Yes, you could in theory use a shield and then use a quarterstaff like a spear with no blade. The historical reality is that nobody carried a shield unless they were going to war. That means they were carrying a weapon built for war, such as a spear. A staff -- quarterstaff or otherwise -- is a weapon of convenience and social acceptability, not a weapon of war. That's why staves are weapons of monks, peasants, woodsmen, and gentlemen defending themselves from brigands. Nobody ever fielded regiments of quarterstavers on purpose, with or without shields. So it breaks suspension of disbelief.
You nailed it in the first half of the post about the weapons table designspace not having enough granularity to really fit a blackthorn cudgel/shillelagh/dueling cane/etc. bataireacht (irish martial arts/stick fighting) might only go back to the 17th/18th century* when it became more "organized", but as a weapon it's pretty freaking ancient

* coincidentally that's not all that different from d&d's holy sanctified term "quarterstaff" Also gained its new name :D The idea that a mildly worked stick is too modern for d&d is absurd.
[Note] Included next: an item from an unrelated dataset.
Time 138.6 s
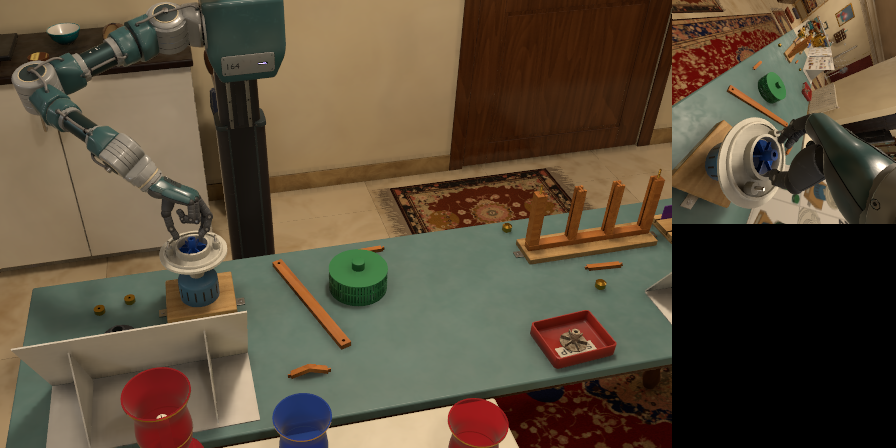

The big difference between the two is a few hundred miles & because of rule by a foreign power one gained a more recent revitalization through actual use.

Yeah, twirling a 6 ft long stick in one hand and being effective in combat is part of what I have a problem envisioning. I'm okay with a fair amount of silliness in D&D, but a quarterstaff is not a baton.
GM: "quarterstaff is 6 feet long"
bob: "the shorter version is cooler anyways, I don't want to play a ninja turtle or a wizard backed so far into a corner that I had to use my staff as a weapon instead of a focus"
 

delph

Explorer
By reading this post I'v got idea to ask. - By RAW - when I have quarterstaff, I can attack by action versatile, with two hands, than by free actions hold it on offhand and use bonus action atack?
 



Quartz

Hero
I was thinking about a ranger with the Druidic Warrior fighting style from Tasha’s who would use a quarterstaff with shillelagh and the Polearm Master feat. I noticed that the wording of the feat does not specify that you make your attack with two hands, and a quarterstaff is versatile. Does this mean you can use the Polearm Master feat with a quarterstaff and still use a shield?

Thanks!

Axe

Did you watch the movie Troy? Both Hector and Achilles clearly had both Polearm Master and Shield Master feats. They fought with spear and shield, mind.
 

TwoSix

"Diegetics", by L. Ron Gygax
By reading this post I'v got idea to ask. - By RAW - when I have quarterstaff, I can attack by action versatile, with two hands, than by free actions hold it on offhand and use bonus action atack?
Sure, but then you're negating the shield bonus, which is kind of the point.
 

Oh, okay. I don't use "official" errata, as I generally feel I can make better rulings for my own game anyway.
The actual errata documents (as opposed to the sage advice answers) are good to be familiar with because they actually include all the changes in future printings of the books. Polearm master is one of the few functional changes made in errata. The only other one I can think of is contagion, but there may be a few more.